A Vision of the Future of School: Posthumous Lessons from Oliver Sacks
I often wish that I had had the opportunity in my life to meet Oliver Sacks.
The man once described by the New York Times as the “Poet Laureate of medicine”, his insights into what it means to be human appear to extend well beyond the traditional limits of neuroscience and psychiatry.
Fascinated by his strange and powerful stories of those living at the “far borderlands of neurological and human experience”, he was undoubtedly one of the reasons I left the comforts of Oxford’s Bodleian library to spend time serving as a priest in the nearby psychiatric hospitals.
Twenty years and several careers later, I walked through the forest next to my home and listened to his last interview. It was like losing the mentor that I had never met, but who had somehow, along the way, helped me connect the pieces of my own life and career together.
It is the fate, the genetic and neural fate of every human being to be a unique individual, to find his own path, to live his own life, to die his own death. Even so, I am shocked and saddened at the sentence of death, and I cannot pretend I am without fear. But my predominant feeling is one of gratitude. I have loved and been loved. I have been given much and I have given something in return. I have read and traveled and thought and written. I have had an intercourse with the world, the special intercourse of writers and readers. Above all, I have been a sentient being, a thinking animal on this beautiful planet, and this in itself has been an enormous privilege and adventure.
A little more than four years after his death, I found myself sitting alone in a small cafe in Bucharest reading his last essays, Everything In Its Place: First Loves and Last Tales, published posthumously earlier this year.
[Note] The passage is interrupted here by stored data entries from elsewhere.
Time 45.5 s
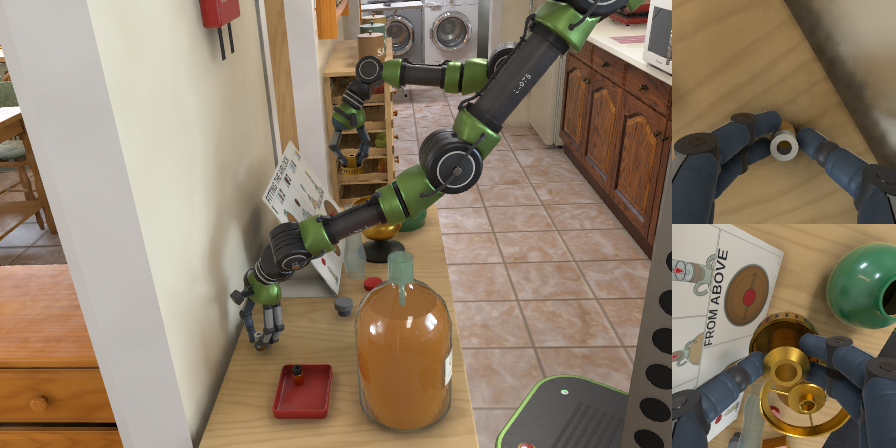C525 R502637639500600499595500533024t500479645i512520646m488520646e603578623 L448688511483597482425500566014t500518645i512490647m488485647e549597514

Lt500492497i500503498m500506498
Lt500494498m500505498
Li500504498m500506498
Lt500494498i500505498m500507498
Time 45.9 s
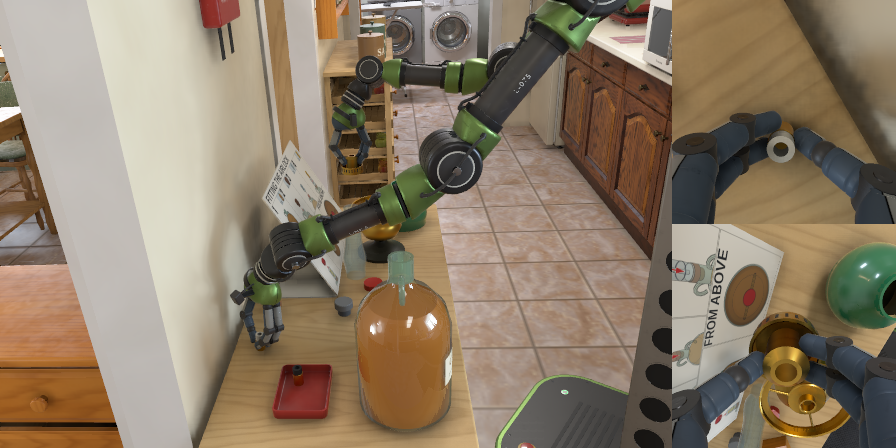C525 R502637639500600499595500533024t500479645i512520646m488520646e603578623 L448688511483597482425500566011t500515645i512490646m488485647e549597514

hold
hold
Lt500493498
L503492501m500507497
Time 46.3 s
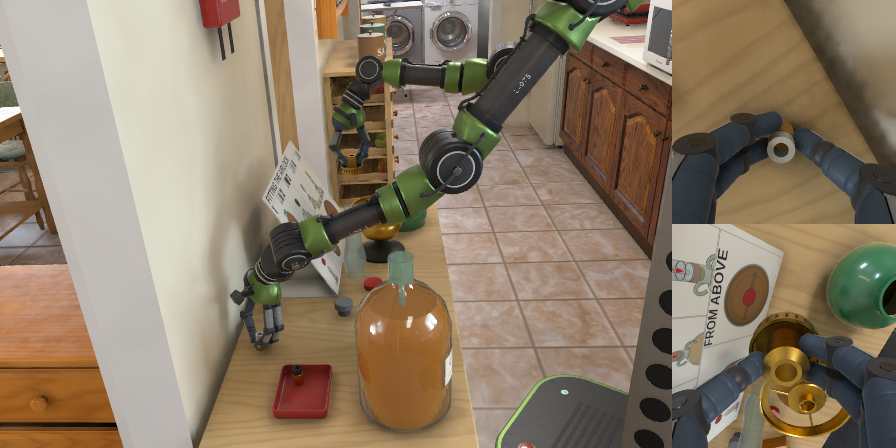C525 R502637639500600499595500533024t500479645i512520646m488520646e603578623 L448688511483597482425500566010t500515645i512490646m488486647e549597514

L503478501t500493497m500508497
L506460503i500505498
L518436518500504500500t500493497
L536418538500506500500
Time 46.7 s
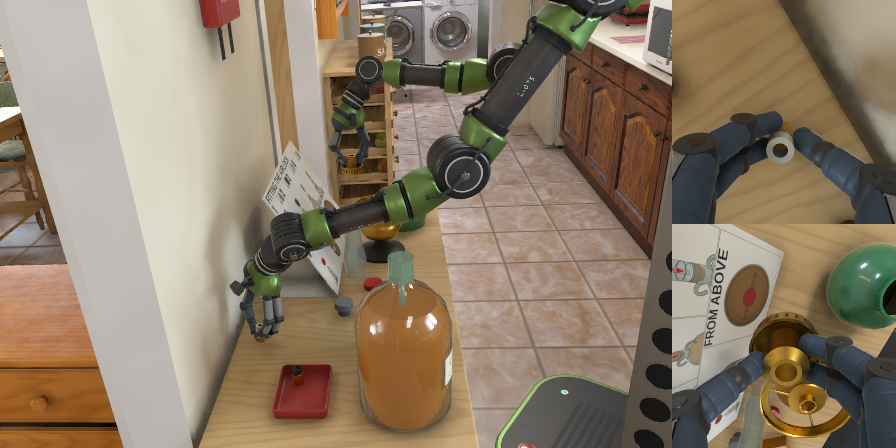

I discovered the book by chance in a bookstore whilst shopping for Christmas gifts and decided it was one I would keep for myself.
As I turned each page, the voice and perspective on human life was as familiar as ever. Only this time, it was as if there was something else that he was trying to teach us about the kinds of schools we need to ensure that our planet and its children flourish.
Five “moments” of the book, in particular, are worthy of mention, if only to encourage you to read it for yourselves. Each one reminds us of something we would do well to bear in mind as we re-envision learning in our schools.
The transactional relationship between the student and teacher. In describing the “splendid teacher” that had inspired his love of biology, he speaks of Mr Pask as an “impossibly demanding and exacting taskmaster.” And yet, in return says Sacks, “he gave us all of himself - all his time, all his dedication, for biology.” Powerful learning, it seems, always takes place when both student and teacher are giving their all in pursuit of deeper understanding.
The difference between learning and going to school. On the whole, Sacks describes how he disliked school: “I could not be passive - I had to be active, learn for myself, learn what I wanted, and in the way that suited me best. I was not a good pupil, but I was a good learner… At the library I felt free… free to roam and to enjoy the special atmosphere and the quiet companionship of other readers, all, like me, on quests of their own.” How many of the children in our school, I wonder, would say the same? How many of our schools are truly designed to allow children to create their own learning quests?
The need to listen to let students guide us more. To be fair, Sacks doesn’t address this issue directly, but he does describe the story behind Frigyes Karinthy’s famous work, A Journey Round My Skull, published in 1936. He describes the moment in which Karinthy is diagnosed with a brain tumour: “The scene is one that could occur, and does occur, in hospitals all over the world - the sudden focus on an intriguing pathology, and the complete forgetting of the (perhaps terrified) human being who happens to have it.” This is why, he concludes, we need to have more books from the vantage point of patients. And maybe, as educators, we can translate this into our own world and think about what schools would be like if we took the time to listen more to the experience of students in our schools and encouraged them to help us design the kind of learning that they need.
Why schools need gardens. Gardens, says Sacks, are “essential to the creative process” and, in many cases, “gardens and nature are more powerful than any medication.” This point is simple. Given his deep understanding on human health and wellbeing, I strongly believe that if Sacks was designing a school for the future, he would insist on a garden, not only as a place in which to play, but a place for children to interact with and tend.
Wisdom cannot be taught. Sacks quotes directly from Proust when he says that “We cannot be taught wisdom… we have to discover it for ourselves by a journey which no one can undertake for us, an effort which no one can spare us.” And perhaps this is one of the central themes of this remarkable collection of essays. At the end of his life, Sacks looks back on his school days, his Oxford-styled education and distinguished career, but the synthesis of a life’s experience (wisdom) essentially comes down to stories of a few individuals that inspired him, a night alone as a child in London’s Natural History Museum and the resilience to undertake a most extraordinary learning journey in his own way and on his own terms.
As we move in 2020 and a new decade, our schools and our world face new challenges that will demand much of us and the children around us. Sacks will not accompany us on this stage of the journey, but I for one feel fortunate to have travelled this far with him and his stories of an extraordinary life.